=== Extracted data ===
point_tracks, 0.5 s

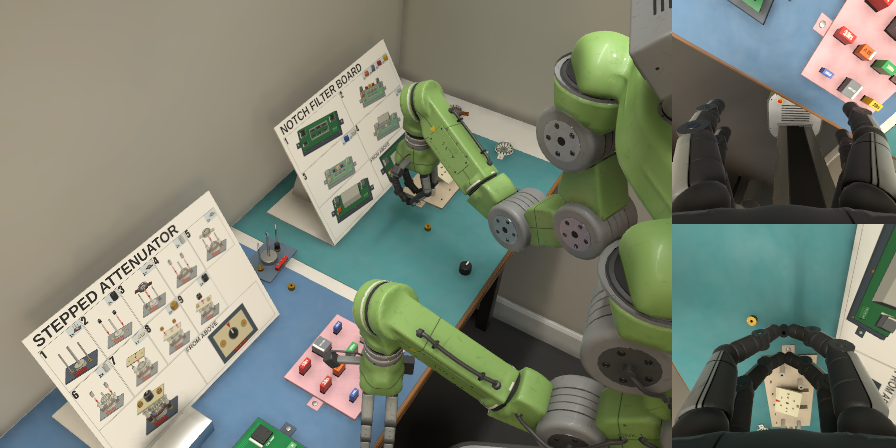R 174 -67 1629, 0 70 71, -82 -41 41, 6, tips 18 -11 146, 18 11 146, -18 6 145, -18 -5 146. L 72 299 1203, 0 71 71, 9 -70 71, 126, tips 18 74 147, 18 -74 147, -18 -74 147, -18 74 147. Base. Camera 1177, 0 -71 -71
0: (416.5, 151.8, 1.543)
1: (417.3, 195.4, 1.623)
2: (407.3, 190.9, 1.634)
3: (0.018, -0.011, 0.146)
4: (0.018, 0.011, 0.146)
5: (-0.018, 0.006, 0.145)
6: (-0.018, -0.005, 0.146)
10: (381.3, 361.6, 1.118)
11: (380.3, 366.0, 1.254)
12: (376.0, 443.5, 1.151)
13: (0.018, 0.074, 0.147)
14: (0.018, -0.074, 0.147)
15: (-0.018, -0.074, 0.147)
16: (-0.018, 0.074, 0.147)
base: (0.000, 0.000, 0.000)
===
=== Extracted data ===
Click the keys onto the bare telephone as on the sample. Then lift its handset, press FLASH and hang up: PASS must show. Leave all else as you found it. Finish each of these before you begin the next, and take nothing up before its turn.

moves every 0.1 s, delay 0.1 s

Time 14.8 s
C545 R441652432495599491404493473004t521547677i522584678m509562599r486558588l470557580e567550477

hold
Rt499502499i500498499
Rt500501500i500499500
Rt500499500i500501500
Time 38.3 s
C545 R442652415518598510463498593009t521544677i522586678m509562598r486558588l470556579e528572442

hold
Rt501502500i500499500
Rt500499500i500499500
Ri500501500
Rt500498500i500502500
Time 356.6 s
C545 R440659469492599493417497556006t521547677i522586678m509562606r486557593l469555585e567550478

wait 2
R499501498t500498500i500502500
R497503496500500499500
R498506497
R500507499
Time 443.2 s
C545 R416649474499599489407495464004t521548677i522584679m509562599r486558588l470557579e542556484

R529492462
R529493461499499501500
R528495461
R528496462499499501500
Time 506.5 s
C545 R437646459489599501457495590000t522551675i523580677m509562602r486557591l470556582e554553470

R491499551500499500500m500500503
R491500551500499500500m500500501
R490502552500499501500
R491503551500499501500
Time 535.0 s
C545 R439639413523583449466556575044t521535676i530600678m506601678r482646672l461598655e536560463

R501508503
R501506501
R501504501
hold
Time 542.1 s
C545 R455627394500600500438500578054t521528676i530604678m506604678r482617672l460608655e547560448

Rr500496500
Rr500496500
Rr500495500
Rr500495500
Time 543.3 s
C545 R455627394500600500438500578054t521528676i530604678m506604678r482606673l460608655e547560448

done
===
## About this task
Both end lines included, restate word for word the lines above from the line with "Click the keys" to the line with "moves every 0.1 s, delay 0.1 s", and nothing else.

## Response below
Click the keys onto the bare telephone as on the sample. Then lift its handset, press FLASH and hang up: PASS must show. Leave all else as you found it. Finish each of these before you begin the next, and take nothing up before its turn.

moves every 0.1 s, delay 0.1 s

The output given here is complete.